Our experience of sound is created by the motion of the air around us. That motion arises from the movement of nearby objects, whether machines, mosquitos, or musical instruments. Many authors have collected and organized the mathematical equations that predict the motions of the air. Perhaps the first to do so comprehensively was Lord Rayleigh. His Theory of Sound (1877, 1894) included everything he could find on the topic, organized in a logical development of ideas and math and largely rendered in the language of differential calculus. It was a singular achievement in its day, and so acute that physicists can still learn much from it.

One of Rayleigh’s distinctive contributions was his careful demonstration of the construction of his mathematical models, revealing the assumptions and compromises that limited their predictive abilities. Some of his derivations were unambiguously solid; others employed compromises significant enough to invite the reader’s consideration. With characteristic candor, he prefaces the second edition with a confession to his readers: “The pure mathematician will complain, and (it must be confessed) sometimes with justice, of deficient rigour, [but] the physicist may occasionally do well to rest content with arguments which are fairly satisfactory and conclusive from his point of view.”

In Acoustics of Musical Instruments, Antoine Chaigne and Jean Kergomard have applied mathematical rigor with comprehensive scope, and the result is remarkable. The authors show the readers how each model of musical instrument acoustics is constructed and discuss the effects of assumptions and approximations. The level of detail they provide gives readers greater confidence in what each model can do—and a firmer understanding of what it cannot. Their observations drive them to build ever more effective models, many using ideas that were not available in Rayleigh’s time.

Since musical instruments usually depend on vibrations to generate sound, the authors begin with the simplest equations describing bound motion and oscillation. They expand into traveling waves, modes of vibration, and damping and coupling, and they incorporate nonlinear and discontinuous behaviors. Finally, they model the complexities of design and operation of typical musical instruments, including wood and brass winds, violins, guitars and pianos, and various percussion instruments.

Each kind of instrument is given close attention, as is the listener’s orientation with respect to the instrument, since musical instruments often drive different air motions in different directions. The authors’ attention to wind instruments is necessarily more extensive in order to encompass those instruments’ wider variety of input and output. Unlike string and percussion instruments, whose vibrating parts are made of solids that are relatively unchanging, wind instruments do not themselves vibrate significantly. Instead, they contain air that vibrates. Those vibrations are driven by motions of air inside the performer and are deeply affected by interactions with the air surrounding the instrument.

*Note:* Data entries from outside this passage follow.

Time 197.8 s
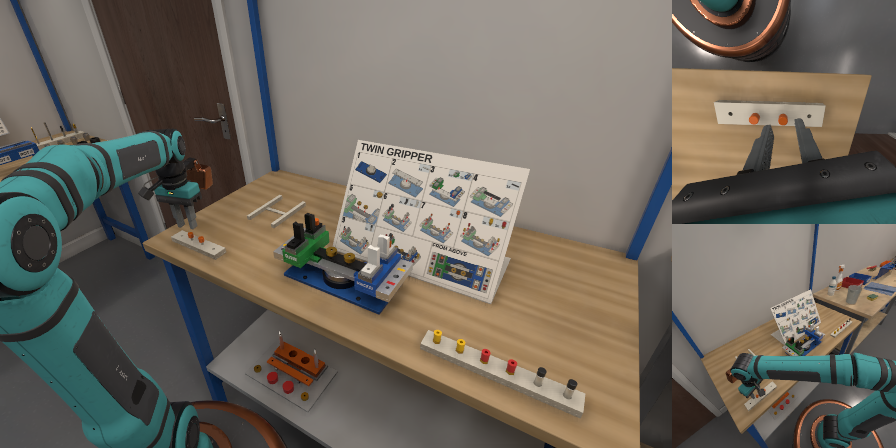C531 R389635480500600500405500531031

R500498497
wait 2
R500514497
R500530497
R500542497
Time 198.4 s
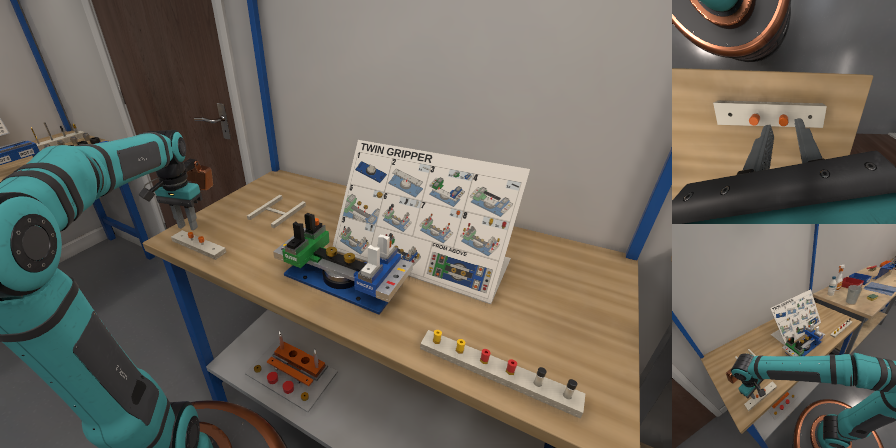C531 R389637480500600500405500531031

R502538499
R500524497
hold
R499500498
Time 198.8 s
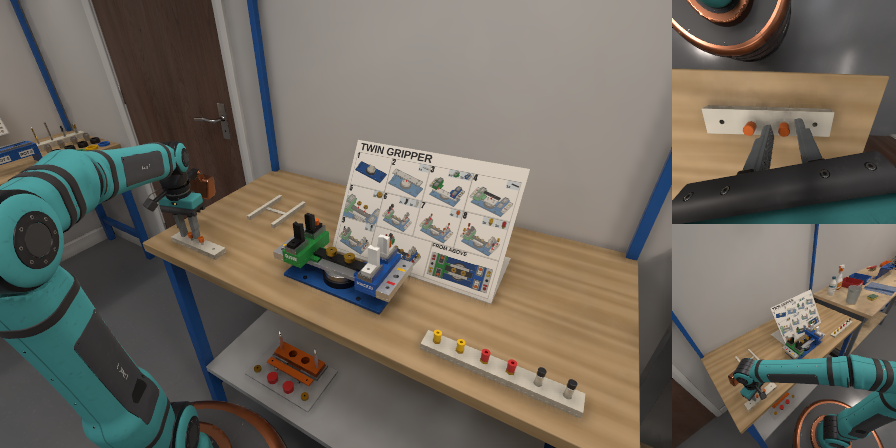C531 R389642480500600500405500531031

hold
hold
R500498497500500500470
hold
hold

The necessary models predicting the vibrations are developed over several dedicated chapters.

The authors use Newtonian mechanics for their initial simple models, then refine them by incorporating concepts from finite math, thermal and fluid dynamics, structural analysis, and dynamic systems. Although other books take a similar approach, Chaigne and Kergomard distinguish themselves by patiently introducing their topics, developing and assessing the math, and explaining their subject in a way that prevents any confusion or misunderstanding.

Readers also benefit from the authors’ substantial investment in the book, which they have improved through several editions; this is the first English edition of the valuable text, which had earlier appeared in French. Chaigne and Kergomard have drawn from an immense collection of both theoretical and experimental sources, which has yielded a resource that is current, thorough, and packed with citations that can lead readers to deeper exploration.

Chaigne and Kergomard’s magnum opus sets a high standard for logical and mathematical rigor in musical-instrument acoustics. The text and math are lucid throughout and should be easily understood by readers with a basic grasp of mechanics. The authors are justified in recommending the book to “students at master’s and doctorate levels [and] researchers, engineers and other physicists with a strong interest in music”—each of those groups will find the information they need in Acoustics of Musical Instruments.

Barry Greenhut teaches musical acoustics in the music technology program of NYU Steinhardt's music and performing arts professions department. He is also a performer and composer and spends a lot of time thinking of ways to make sounds.